И вот тогда, когда я был в Саранске, я познакомился с М.М. Бахти­ным. Это был замечательный человек, он поразил меня, я бы сказал, своей европейской культурой. Он был интересным собеседни­ком, хорошим ученым. Хорошим в том смысле, что он великолепно пе­редавал свои мысли и обладал превосходным устным и письменным стилем. Мы подружились. Я был, кажется, единственным человеком, кого приглашал он на свою квартиру, квартиру своеобразную.

Жил Михаил Михайлович в Саранске очень изолированно. Это объяснялось не только его желанием иметь в качестве собеседников надежных друзей, но и атмосферой, которая создавалась вокруг него и других заметных в городе людей. Это была атмосфера подозрительно­сти, отчужденности. Люди боялись контакта с ним и избегали всяче­ского общения. И он опасался провокации со стороны тех людей, кото­рые могут сделать донос, вследствие чего политических тем старался не касаться и был крайне сдержан. Он понимал политическую обстановку, суть советской власти, ее антинародный характер, но старался меньше об этом говорить. Однако со мной он был откровенен более, чем с кем-либо другим.

В.Б.: Исаак Ильич, скажите, пожалуйста, что вам известно о причи­нах ареста и заключения M.М. Бахтина?

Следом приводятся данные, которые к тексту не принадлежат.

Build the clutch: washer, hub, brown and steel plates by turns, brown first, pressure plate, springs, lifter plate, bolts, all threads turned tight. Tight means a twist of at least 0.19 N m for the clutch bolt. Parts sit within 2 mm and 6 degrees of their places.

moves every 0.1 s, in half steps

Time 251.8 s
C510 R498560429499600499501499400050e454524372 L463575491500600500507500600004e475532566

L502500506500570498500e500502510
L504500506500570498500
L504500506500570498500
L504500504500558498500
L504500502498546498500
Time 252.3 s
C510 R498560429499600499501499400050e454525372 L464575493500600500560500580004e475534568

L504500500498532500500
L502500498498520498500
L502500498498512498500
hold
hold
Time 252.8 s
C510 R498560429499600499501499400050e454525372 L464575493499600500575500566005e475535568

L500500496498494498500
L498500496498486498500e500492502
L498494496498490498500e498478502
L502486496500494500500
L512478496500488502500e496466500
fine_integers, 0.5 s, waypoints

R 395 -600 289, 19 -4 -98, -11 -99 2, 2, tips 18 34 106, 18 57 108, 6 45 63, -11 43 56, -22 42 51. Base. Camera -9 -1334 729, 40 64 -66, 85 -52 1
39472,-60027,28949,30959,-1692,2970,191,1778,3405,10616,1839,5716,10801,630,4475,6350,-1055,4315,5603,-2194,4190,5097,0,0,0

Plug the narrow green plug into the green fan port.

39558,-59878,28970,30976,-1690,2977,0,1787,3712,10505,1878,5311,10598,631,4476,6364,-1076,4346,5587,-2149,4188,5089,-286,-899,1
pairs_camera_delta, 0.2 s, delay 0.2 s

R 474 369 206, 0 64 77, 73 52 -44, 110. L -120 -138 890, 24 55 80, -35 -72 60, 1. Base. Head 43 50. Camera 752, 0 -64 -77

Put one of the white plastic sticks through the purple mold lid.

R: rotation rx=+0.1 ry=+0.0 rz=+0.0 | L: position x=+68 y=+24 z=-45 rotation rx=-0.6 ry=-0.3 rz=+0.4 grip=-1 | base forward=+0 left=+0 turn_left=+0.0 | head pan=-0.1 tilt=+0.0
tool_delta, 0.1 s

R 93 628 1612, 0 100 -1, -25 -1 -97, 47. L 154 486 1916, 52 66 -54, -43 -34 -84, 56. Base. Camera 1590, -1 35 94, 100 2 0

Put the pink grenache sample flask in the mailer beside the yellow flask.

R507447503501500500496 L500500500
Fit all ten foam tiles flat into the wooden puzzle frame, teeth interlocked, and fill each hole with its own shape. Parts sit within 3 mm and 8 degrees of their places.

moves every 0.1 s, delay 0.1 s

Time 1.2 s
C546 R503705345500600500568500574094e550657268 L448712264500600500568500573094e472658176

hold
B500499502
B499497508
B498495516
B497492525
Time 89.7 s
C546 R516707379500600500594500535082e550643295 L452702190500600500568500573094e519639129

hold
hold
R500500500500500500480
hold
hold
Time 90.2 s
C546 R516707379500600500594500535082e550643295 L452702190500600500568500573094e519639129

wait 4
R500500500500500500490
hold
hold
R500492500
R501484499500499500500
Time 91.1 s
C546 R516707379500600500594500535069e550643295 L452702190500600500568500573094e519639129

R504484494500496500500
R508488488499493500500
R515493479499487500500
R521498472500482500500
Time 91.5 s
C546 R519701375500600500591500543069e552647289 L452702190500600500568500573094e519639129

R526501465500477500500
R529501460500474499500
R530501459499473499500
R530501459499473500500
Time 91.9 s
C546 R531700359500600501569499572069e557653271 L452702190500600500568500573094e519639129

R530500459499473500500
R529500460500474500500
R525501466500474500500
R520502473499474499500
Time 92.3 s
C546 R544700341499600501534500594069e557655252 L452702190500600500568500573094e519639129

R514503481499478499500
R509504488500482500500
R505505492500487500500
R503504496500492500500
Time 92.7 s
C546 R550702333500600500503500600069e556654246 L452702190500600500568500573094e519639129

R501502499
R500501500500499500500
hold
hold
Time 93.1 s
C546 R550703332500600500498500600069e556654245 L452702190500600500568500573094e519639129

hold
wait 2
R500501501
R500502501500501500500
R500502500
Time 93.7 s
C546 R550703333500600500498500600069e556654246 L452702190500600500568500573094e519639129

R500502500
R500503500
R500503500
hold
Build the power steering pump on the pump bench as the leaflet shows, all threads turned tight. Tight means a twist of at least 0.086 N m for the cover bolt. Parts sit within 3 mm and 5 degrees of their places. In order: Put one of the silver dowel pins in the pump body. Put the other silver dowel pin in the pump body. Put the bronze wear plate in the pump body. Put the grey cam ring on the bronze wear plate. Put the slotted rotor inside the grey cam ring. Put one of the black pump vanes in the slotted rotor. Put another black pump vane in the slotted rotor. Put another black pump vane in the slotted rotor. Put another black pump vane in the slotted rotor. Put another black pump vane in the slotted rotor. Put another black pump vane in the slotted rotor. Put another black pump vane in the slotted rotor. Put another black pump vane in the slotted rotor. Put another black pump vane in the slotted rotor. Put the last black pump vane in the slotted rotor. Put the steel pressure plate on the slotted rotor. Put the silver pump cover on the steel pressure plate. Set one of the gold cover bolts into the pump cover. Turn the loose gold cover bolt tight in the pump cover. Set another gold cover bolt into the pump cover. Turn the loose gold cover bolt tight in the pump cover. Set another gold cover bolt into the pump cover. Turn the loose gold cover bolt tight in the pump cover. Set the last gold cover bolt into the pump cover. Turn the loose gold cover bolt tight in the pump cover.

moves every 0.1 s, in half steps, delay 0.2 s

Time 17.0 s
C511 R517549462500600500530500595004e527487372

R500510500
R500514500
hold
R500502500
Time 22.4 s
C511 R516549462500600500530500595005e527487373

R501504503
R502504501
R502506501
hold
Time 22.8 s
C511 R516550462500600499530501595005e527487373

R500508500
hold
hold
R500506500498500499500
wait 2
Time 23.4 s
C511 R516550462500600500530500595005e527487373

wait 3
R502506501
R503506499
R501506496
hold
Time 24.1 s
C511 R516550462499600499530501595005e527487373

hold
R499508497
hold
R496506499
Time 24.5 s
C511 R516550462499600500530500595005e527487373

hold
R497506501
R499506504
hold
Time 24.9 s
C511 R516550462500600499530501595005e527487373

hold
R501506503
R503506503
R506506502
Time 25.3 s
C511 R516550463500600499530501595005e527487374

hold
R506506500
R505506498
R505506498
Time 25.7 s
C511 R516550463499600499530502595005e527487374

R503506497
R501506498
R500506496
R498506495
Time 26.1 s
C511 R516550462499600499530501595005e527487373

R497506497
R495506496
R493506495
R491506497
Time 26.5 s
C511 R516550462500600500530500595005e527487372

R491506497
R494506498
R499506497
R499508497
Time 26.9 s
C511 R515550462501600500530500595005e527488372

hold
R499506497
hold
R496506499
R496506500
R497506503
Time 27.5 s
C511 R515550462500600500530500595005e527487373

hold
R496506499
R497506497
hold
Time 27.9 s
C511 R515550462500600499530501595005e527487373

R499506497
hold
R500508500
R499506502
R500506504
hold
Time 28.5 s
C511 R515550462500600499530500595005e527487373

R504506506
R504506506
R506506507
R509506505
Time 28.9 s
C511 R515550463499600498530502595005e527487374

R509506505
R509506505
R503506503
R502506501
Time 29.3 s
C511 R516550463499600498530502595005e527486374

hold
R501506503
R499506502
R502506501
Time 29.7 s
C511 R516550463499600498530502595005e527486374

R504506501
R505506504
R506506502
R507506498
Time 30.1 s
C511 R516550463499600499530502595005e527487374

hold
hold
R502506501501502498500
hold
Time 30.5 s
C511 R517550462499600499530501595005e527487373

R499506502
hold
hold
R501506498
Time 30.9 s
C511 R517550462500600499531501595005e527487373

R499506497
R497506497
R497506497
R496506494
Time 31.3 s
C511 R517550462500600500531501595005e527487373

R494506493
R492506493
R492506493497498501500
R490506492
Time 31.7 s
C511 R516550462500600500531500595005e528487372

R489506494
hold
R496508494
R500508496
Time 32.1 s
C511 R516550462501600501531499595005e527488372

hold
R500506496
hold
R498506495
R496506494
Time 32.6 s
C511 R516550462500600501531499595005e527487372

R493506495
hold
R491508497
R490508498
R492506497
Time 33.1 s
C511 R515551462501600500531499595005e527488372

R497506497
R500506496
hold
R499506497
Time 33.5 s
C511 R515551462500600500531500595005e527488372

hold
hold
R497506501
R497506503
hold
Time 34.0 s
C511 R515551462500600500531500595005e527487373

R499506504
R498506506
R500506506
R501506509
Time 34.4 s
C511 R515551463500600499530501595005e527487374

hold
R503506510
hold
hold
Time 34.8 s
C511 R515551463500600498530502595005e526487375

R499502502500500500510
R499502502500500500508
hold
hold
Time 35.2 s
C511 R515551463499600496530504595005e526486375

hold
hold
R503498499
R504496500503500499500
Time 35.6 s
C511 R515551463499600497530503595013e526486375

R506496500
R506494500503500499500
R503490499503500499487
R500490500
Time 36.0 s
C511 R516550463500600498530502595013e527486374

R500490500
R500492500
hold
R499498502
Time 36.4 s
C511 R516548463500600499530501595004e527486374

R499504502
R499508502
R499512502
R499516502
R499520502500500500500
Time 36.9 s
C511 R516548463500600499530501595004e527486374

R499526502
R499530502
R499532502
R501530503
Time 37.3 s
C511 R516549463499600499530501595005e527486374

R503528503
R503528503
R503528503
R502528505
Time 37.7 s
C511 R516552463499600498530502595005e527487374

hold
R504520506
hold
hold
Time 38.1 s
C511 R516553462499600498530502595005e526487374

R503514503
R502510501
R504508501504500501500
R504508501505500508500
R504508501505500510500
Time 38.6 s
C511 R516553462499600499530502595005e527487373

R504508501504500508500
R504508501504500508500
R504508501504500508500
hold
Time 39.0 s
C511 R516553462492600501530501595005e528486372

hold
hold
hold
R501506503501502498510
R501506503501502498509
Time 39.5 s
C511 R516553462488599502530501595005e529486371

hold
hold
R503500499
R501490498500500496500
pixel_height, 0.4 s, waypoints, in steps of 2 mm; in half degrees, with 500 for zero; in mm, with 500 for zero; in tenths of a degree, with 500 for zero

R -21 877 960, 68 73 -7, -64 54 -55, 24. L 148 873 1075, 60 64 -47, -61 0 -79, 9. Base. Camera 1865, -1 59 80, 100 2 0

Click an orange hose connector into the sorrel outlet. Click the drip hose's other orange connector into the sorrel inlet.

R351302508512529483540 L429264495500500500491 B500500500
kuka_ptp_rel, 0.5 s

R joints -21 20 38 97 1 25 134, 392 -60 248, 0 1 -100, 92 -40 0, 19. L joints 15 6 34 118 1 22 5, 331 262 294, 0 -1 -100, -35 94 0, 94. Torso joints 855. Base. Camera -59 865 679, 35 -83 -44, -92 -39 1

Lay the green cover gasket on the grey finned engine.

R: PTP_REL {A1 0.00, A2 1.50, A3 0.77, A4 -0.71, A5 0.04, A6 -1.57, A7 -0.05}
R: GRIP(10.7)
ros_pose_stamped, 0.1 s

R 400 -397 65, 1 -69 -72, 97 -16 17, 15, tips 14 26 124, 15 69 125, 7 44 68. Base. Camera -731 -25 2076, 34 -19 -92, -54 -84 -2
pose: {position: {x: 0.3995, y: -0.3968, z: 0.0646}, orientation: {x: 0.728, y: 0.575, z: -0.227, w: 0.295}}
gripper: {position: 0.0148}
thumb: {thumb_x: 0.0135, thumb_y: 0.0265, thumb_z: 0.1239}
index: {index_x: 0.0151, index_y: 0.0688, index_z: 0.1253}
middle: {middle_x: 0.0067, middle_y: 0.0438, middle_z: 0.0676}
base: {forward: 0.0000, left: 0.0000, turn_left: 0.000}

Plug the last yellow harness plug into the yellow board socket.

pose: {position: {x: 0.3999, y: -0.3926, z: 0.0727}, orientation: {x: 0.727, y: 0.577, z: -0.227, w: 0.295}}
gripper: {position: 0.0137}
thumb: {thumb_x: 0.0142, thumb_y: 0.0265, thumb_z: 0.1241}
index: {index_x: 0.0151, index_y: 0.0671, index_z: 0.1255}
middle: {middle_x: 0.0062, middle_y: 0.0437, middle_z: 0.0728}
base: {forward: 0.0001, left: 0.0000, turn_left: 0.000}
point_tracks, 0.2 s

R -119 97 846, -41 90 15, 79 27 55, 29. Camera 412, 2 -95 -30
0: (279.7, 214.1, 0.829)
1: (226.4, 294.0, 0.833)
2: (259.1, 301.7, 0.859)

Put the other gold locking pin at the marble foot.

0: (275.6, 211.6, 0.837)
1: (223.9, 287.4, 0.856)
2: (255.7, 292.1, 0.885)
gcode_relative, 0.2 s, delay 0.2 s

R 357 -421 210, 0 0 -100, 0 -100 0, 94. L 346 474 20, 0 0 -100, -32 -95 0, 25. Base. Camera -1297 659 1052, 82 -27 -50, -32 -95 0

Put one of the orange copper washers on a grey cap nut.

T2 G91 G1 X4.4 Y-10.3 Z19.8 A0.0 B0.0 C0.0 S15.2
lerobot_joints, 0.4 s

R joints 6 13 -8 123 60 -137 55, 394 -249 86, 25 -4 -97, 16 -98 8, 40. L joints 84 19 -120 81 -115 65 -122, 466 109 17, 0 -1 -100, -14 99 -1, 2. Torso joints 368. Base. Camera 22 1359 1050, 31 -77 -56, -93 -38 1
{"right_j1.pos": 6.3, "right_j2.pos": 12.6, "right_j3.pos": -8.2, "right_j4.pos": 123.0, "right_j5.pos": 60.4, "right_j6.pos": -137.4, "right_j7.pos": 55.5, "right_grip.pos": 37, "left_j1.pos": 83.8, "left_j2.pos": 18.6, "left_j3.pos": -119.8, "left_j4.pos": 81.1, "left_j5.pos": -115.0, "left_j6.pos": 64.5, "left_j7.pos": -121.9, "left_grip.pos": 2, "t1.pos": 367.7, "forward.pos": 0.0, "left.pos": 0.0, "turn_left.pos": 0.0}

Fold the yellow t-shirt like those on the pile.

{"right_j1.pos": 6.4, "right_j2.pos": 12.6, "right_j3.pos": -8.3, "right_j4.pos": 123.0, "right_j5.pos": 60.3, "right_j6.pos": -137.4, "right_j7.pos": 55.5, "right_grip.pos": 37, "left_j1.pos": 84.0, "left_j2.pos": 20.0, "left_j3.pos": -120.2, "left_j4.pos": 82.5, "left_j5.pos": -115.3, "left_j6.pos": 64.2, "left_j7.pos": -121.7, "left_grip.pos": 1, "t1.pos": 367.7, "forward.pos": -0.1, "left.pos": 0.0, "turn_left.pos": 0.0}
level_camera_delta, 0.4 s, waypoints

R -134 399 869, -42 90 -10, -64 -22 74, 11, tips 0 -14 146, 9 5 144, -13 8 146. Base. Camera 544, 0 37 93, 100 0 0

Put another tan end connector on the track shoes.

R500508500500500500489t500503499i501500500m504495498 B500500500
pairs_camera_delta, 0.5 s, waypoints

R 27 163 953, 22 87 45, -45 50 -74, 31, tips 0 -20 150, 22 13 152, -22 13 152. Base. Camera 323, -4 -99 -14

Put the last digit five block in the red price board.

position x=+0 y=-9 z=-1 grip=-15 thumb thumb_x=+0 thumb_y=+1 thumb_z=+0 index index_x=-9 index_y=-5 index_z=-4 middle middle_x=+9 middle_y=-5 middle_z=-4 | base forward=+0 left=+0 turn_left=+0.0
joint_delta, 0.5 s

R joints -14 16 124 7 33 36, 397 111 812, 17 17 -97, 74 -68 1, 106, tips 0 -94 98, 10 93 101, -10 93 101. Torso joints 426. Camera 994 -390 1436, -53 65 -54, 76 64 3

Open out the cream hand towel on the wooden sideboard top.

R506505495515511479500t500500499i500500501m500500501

И.Л.: Известно, что во время борьбы Руси с татарами татарские (скажем по-современному, «группировки») помогали русским оборо­няться от татар. Позже они вошли в состав русской аристократии, при­чем, в число ее богатейших людей. Я имею в виду таких людей, как Юсуповы (в великолепном их дворце на Мойке мне в последствии при­ходилось бывать), Шереметевых и других. Этого, конечно, ему не про­стили. Михаил Михайлович объяснил мне, что он был арестован как татарский князь и сидел в тюрьме. Был он арестован за свое княжеское происхождение – он был потомком татарских князей. Это была единст­венная причина, насколько мне помнится, его ареста... Когда я с ним познакомился, он уже ходил на костылях. В тюрьме у него образовалась гангрена. Его не лечили, и поэтому пришлось отнять часть ноги. Это было очень непросто – добираться на костылях до пединститута по гряз­ным Саранским улицам. Жил он в помещении бывшей тюрьмы. По ос­вобождении ему предоставили комнату в этом здании.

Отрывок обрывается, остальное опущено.